Published at 01 Oct 2020
Published at 01 Oct 2020
Tutored incontra Margherita, Creative Copywriter in Publicis

Tutored incontra Margherita, Creative Copywriter in Publicis


Italia, USA e Germania: ecco dove il lavoro e la formazione hanno portato Margherita Teodori negli ultimi anni.


Tutored è il punto di incontro tra studenti, giovani laureati e aziende. All’interno della nostra piattaforma, i membri hanno la possibilità di scoprire gli sbocchi lavorativi in base al loro percorso di studi, conoscere grandi aziende e candidarsi alle numerose opportunità di stage, lavoro e graduate program.
La nostra community è formata da giovani uniti dall'ambizione. Su Tutored, raccontiamo le loro storie ed esperienze, con l'obiettivo di ispirare i più giovani e dare un'idea concreta del mondo del lavoro.

 

In quale università hai studiato e quale percorso di studi hai scelto?

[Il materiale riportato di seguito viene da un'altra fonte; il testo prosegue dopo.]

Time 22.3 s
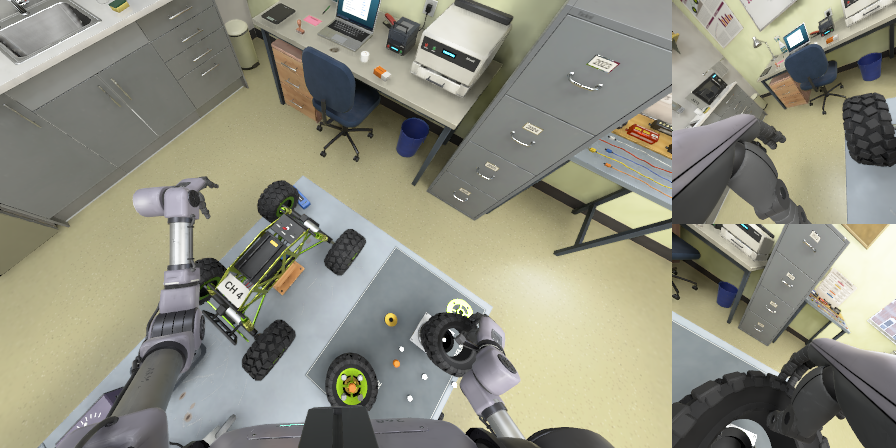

Mi sono laureata in Filologia moderna all’Università di Roma La Sapienza. Mentre ho scritto la tesi alla Jagiellonian University di Cracovia. 

Diciamo che è sempre stata molto chiara in me una propensione verso le materie umanistiche. Propensione dettata anche da una forte passione per la scrittura e le lettere in generale. 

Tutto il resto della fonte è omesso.